Ausführungen zu den Beschwerdepunkten bezüglich der "nochmaligen Festsetzung der Rechtsgeschäftsgebühr" und der Inanspruchnahme der Bf. als Gebührenschuldnerin können daher unterbleiben.

Zu Spruchpunkt II. (Revision)

Gegen ein Erkenntnis des Bundesfinanzgerichtes ist die Revision zulässig, wenn sie von der Lösung einer Rechtsfrage abhängt, der grundsätzliche Bedeutung zukommt, insbesondere weil das Erkenntnis von der Rechtsprechung des Verwaltungsgerichtshofes abweicht, eine solche Rechtsprechung fehlt oder die zu lösende Rechtsfrage in der bisherigen Rechtsprechung des Verwaltungsgerichtshofes nicht einheitlich beantwortet wird.
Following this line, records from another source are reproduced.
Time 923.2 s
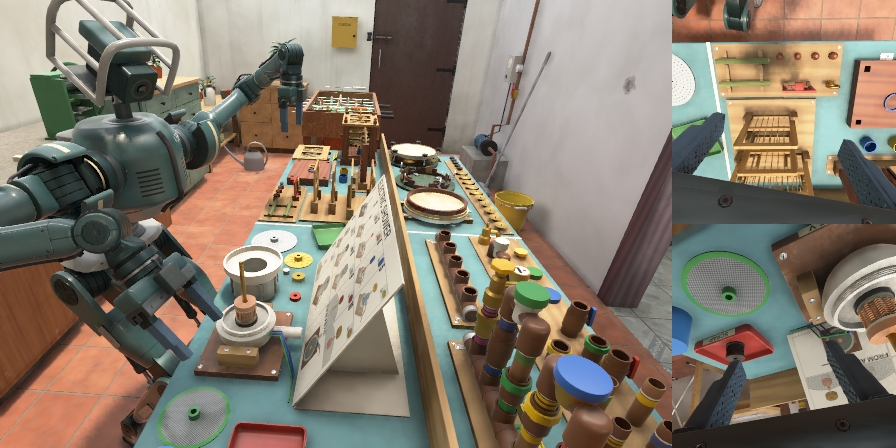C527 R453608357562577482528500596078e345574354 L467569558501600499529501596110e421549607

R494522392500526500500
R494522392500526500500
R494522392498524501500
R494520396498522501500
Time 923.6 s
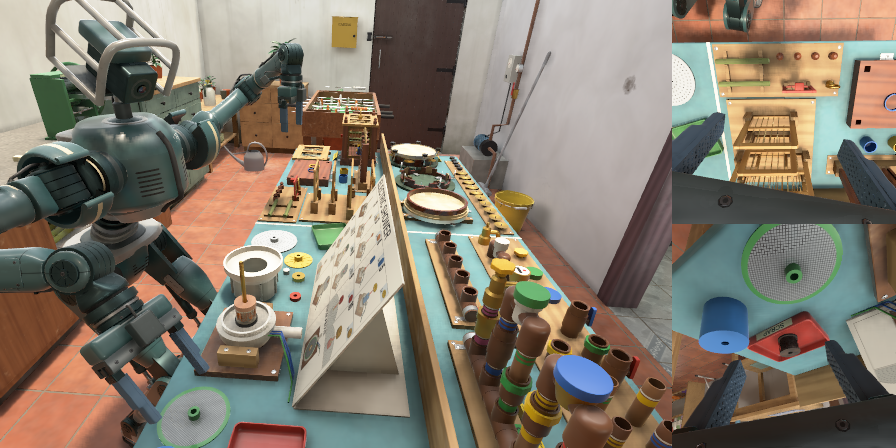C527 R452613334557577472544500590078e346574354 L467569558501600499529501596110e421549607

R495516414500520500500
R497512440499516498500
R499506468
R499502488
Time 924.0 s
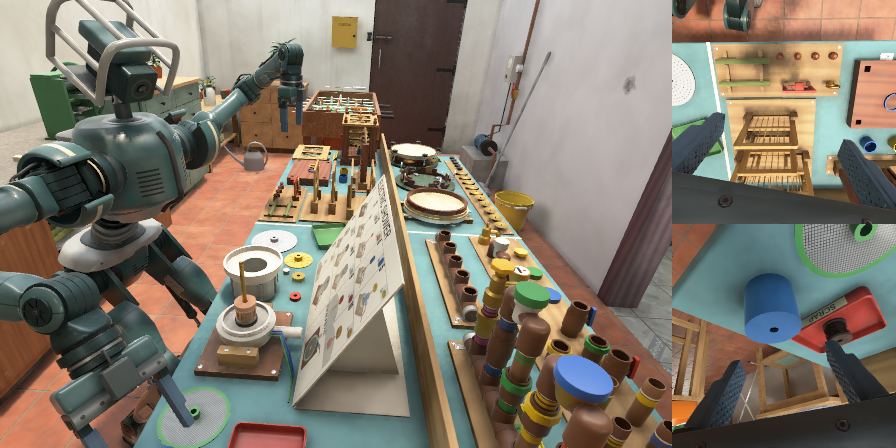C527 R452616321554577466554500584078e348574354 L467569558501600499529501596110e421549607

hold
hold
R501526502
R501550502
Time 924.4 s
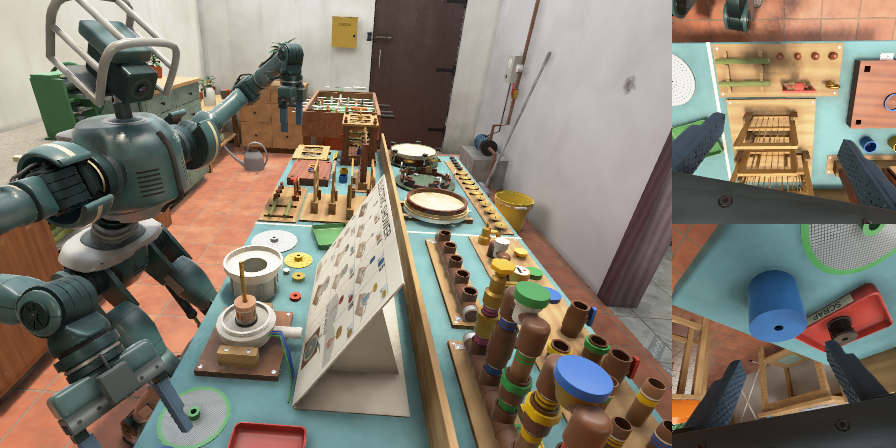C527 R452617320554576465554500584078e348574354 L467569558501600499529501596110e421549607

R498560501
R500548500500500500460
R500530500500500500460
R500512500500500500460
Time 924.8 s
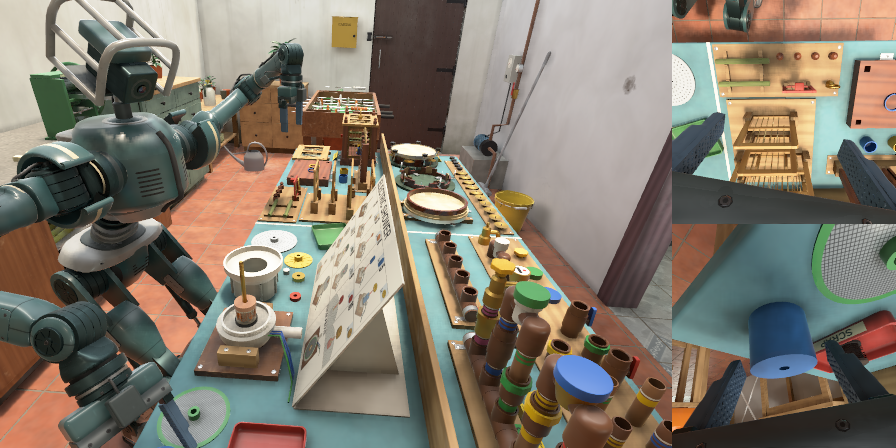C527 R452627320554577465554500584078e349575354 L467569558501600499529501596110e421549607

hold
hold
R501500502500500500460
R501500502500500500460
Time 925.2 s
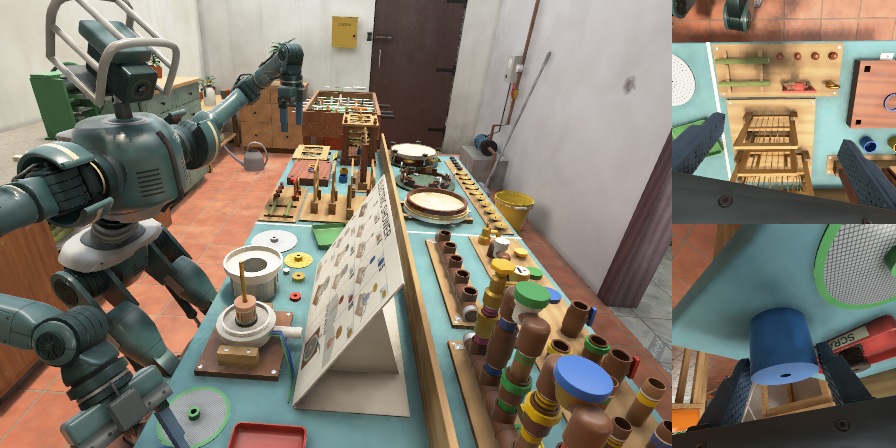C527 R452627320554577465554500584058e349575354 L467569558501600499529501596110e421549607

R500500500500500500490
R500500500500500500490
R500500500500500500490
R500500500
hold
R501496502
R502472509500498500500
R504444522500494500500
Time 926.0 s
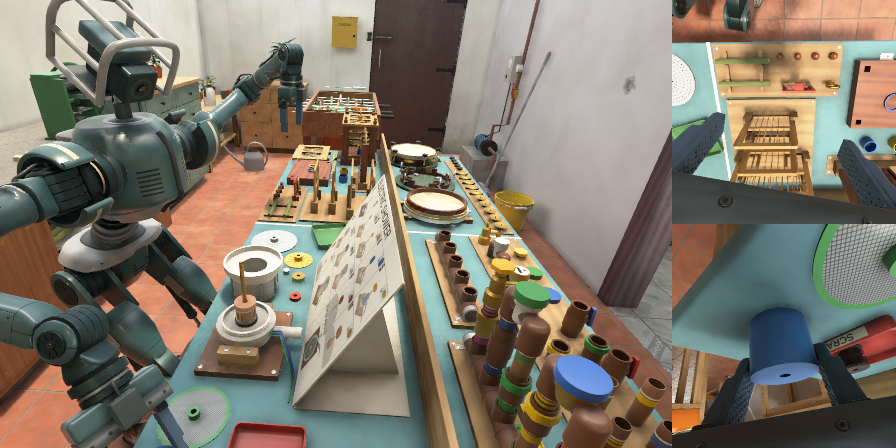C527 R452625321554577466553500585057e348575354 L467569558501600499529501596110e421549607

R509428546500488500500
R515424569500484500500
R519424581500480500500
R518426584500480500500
Ob ein Vertrag im Einzelfall richtig ausgelegt wurde, stellt nur dann eine erhebliche Rechtsfrage dar, wenn infolge einer wesentlichen Verkennung der Rechtslage ein unvertretbares Auslegungsergebnis erzielt wurde (OGH in RIS RS0042936). Die im Rahmen eines Pachtvertrages abgegebene Haftungserklärung unterliegt der Auslegungsregel des § 914 ABGB, sodass deren Interpretation regelmäßig keine erhebliche Rechtsfrage aufwirft.